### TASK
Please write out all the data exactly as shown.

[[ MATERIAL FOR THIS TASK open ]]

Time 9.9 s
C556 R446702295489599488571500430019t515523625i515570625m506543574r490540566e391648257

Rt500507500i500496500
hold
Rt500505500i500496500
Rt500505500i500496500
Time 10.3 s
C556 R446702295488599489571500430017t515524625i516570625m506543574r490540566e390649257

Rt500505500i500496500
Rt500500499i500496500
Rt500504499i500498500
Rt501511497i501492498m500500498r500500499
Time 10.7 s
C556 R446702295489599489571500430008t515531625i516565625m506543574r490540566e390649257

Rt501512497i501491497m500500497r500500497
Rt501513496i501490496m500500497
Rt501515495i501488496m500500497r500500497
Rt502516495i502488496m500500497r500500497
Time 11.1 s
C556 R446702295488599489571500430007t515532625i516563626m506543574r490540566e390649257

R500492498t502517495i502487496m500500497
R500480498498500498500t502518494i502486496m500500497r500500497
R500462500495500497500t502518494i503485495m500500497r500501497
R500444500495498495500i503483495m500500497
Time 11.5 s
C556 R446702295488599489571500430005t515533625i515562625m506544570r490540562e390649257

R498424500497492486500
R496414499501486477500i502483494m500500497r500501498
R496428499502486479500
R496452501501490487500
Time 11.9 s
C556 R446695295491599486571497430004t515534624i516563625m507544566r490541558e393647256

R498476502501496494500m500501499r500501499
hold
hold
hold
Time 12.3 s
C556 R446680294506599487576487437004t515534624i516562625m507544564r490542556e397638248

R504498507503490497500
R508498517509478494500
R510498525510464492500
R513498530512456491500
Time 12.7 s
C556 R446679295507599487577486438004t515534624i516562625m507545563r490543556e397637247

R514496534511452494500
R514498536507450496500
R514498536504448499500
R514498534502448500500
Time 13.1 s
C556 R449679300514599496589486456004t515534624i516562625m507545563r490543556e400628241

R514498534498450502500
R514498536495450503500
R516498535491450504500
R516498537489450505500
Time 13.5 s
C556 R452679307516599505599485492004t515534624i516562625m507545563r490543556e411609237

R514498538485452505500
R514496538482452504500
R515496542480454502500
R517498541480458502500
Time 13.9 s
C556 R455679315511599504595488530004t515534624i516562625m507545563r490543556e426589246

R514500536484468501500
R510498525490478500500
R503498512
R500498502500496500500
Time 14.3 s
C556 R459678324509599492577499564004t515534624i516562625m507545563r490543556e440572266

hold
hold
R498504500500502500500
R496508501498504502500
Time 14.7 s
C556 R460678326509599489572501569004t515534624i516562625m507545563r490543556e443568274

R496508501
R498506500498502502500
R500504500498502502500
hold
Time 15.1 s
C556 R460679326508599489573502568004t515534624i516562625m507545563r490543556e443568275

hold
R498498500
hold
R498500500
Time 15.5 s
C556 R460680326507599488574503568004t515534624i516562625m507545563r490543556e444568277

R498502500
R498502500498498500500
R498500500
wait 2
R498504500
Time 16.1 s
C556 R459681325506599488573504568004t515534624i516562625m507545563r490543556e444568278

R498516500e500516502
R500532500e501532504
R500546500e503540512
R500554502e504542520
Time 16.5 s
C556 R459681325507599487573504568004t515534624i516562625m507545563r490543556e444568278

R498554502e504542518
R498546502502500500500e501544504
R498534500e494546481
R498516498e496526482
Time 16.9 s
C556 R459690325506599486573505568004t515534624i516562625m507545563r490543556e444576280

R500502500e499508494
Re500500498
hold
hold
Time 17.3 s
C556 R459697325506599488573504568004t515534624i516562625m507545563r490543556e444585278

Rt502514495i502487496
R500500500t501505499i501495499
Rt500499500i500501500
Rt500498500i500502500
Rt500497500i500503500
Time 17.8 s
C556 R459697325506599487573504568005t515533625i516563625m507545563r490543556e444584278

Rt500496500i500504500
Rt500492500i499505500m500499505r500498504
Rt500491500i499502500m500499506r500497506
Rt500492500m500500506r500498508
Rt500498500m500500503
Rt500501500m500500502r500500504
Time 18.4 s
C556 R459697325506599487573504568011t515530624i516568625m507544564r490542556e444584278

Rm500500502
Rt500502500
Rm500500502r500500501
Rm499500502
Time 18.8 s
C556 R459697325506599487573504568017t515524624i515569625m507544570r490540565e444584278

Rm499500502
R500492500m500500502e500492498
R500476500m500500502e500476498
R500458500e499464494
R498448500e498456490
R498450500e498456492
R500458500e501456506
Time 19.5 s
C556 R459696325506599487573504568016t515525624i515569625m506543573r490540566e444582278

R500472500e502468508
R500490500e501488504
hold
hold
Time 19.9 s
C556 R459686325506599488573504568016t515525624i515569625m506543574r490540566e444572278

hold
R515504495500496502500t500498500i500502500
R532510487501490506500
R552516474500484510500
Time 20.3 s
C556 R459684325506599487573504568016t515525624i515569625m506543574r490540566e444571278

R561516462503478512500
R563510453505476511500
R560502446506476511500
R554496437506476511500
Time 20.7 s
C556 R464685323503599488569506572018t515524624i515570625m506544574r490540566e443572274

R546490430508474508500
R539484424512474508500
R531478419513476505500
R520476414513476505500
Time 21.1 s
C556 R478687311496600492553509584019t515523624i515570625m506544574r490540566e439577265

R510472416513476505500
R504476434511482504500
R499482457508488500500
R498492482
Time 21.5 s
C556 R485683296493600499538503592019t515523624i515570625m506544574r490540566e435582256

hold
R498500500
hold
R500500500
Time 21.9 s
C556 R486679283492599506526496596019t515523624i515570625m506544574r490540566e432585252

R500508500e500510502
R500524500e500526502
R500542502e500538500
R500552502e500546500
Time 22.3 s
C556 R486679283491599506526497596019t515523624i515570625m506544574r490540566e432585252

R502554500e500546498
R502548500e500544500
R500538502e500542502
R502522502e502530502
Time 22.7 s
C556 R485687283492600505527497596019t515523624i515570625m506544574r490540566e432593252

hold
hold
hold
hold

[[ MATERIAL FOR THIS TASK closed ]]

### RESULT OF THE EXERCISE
Time 9.9 s
C556 R446702295489599488571500430019t515523625i515570625m506543574r490540566e391648257

Rt500507500i500496500
hold
Rt500505500i500496500
Rt500505500i500496500
Time 10.3 s
C556 R446702295488599489571500430017t515524625i516570625m506543574r490540566e390649257

Rt500505500i500496500
Rt500500499i500496500
Rt500504499i500498500
Rt501511497i501492498m500500498r500500499
Time 10.7 s
C556 R446702295489599489571500430008t515531625i516565625m506543574r490540566e390649257

Rt501512497i501491497m500500497r500500497
Rt501513496i501490496m500500497
Rt501515495i501488496m500500497r500500497
Rt502516495i502488496m500500497r500500497
Time 11.1 s
C556 R446702295488599489571500430007t515532625i516563626m506543574r490540566e390649257

R500492498t502517495i502487496m500500497
R500480498498500498500t502518494i502486496m500500497r500500497
R500462500495500497500t502518494i503485495m500500497r500501497
R500444500495498495500i503483495m500500497
Time 11.5 s
C556 R446702295488599489571500430005t515533625i515562625m506544570r490540562e390649257

R498424500497492486500
R496414499501486477500i502483494m500500497r500501498
R496428499502486479500
R496452501501490487500
Time 11.9 s
C556 R446695295491599486571497430004t515534624i516563625m507544566r490541558e393647256

R498476502501496494500m500501499r500501499
hold
hold
hold
Time 12.3 s
C556 R446680294506599487576487437004t515534624i516562625m507544564r490542556e397638248

R504498507503490497500
R508498517509478494500
R510498525510464492500
R513498530512456491500
Time 12.7 s
C556 R446679295507599487577486438004t515534624i516562625m507545563r490543556e397637247

R514496534511452494500
R514498536507450496500
R514498536504448499500
R514498534502448500500
Time 13.1 s
C556 R449679300514599496589486456004t515534624i516562625m507545563r490543556e400628241

R514498534498450502500
R514498536495450503500
R516498535491450504500
R516498537489450505500
Time 13.5 s
C556 R452679307516599505599485492004t515534624i516562625m507545563r490543556e411609237

R514498538485452505500
R514496538482452504500
R515496542480454502500
R517498541480458502500
Time 13.9 s
C556 R455679315511599504595488530004t515534624i516562625m507545563r490543556e426589246

R514500536484468501500
R510498525490478500500
R503498512
R500498502500496500500
Time 14.3 s
C556 R459678324509599492577499564004t515534624i516562625m507545563r490543556e440572266

hold
hold
R498504500500502500500
R496508501498504502500
Time 14.7 s
C556 R460678326509599489572501569004t515534624i516562625m507545563r490543556e443568274

R496508501
R498506500498502502500
R500504500498502502500
hold
Time 15.1 s
C556 R460679326508599489573502568004t515534624i516562625m507545563r490543556e443568275

hold
R498498500
hold
R498500500
Time 15.5 s
C556 R460680326507599488574503568004t515534624i516562625m507545563r490543556e444568277

R498502500
R498502500498498500500
R498500500
wait 2
R498504500
Time 16.1 s
C556 R459681325506599488573504568004t515534624i516562625m507545563r490543556e444568278

R498516500e500516502
R500532500e501532504
R500546500e503540512
R500554502e504542520
Time 16.5 s
C556 R459681325507599487573504568004t515534624i516562625m507545563r490543556e444568278

R498554502e504542518
R498546502502500500500e501544504
R498534500e494546481
R498516498e496526482
Time 16.9 s
C556 R459690325506599486573505568004t515534624i516562625m507545563r490543556e444576280

R500502500e499508494
Re500500498
hold
hold
Time 17.3 s
C556 R459697325506599488573504568004t515534624i516562625m507545563r490543556e444585278

Rt502514495i502487496
R500500500t501505499i501495499
Rt500499500i500501500
Rt500498500i500502500
Rt500497500i500503500
Time 17.8 s
C556 R459697325506599487573504568005t515533625i516563625m507545563r490543556e444584278

Rt500496500i500504500
Rt500492500i499505500m500499505r500498504
Rt500491500i499502500m500499506r500497506
Rt500492500m500500506r500498508
Rt500498500m500500503
Rt500501500m500500502r500500504
Time 18.4 s
C556 R459697325506599487573504568011t515530624i516568625m507544564r490542556e444584278

Rm500500502
Rt500502500
Rm500500502r500500501
Rm499500502
Time 18.8 s
C556 R459697325506599487573504568017t515524624i515569625m507544570r490540565e444584278

Rm499500502
R500492500m500500502e500492498
R500476500m500500502e500476498
R500458500e499464494
R498448500e498456490
R498450500e498456492
R500458500e501456506
Time 19.5 s
C556 R459696325506599487573504568016t515525624i515569625m506543573r490540566e444582278

R500472500e502468508
R500490500e501488504
hold
hold
Time 19.9 s
C556 R459686325506599488573504568016t515525624i515569625m506543574r490540566e444572278

hold
R515504495500496502500t500498500i500502500
R532510487501490506500
R552516474500484510500
Time 20.3 s
C556 R459684325506599487573504568016t515525624i515569625m506543574r490540566e444571278

R561516462503478512500
R563510453505476511500
R560502446506476511500
R554496437506476511500
Time 20.7 s
C556 R464685323503599488569506572018t515524624i515570625m506544574r490540566e443572274

R546490430508474508500
R539484424512474508500
R531478419513476505500
R520476414513476505500
Time 21.1 s
C556 R478687311496600492553509584019t515523624i515570625m506544574r490540566e439577265

R510472416513476505500
R504476434511482504500
R499482457508488500500
R498492482
Time 21.5 s
C556 R485683296493600499538503592019t515523624i515570625m506544574r490540566e435582256

hold
R498500500
hold
R500500500
Time 21.9 s
C556 R486679283492599506526496596019t515523624i515570625m506544574r490540566e432585252

R500508500e500510502
R500524500e500526502
R500542502e500538500
R500552502e500546500
Time 22.3 s
C556 R486679283491599506526497596019t515523624i515570625m506544574r490540566e432585252

R502554500e500546498
R502548500e500544500
R500538502e500542502
R502522502e502530502
Time 22.7 s
C556 R485687283492600505527497596019t515523624i515570625m506544574r490540566e432593252

hold
hold
hold
hold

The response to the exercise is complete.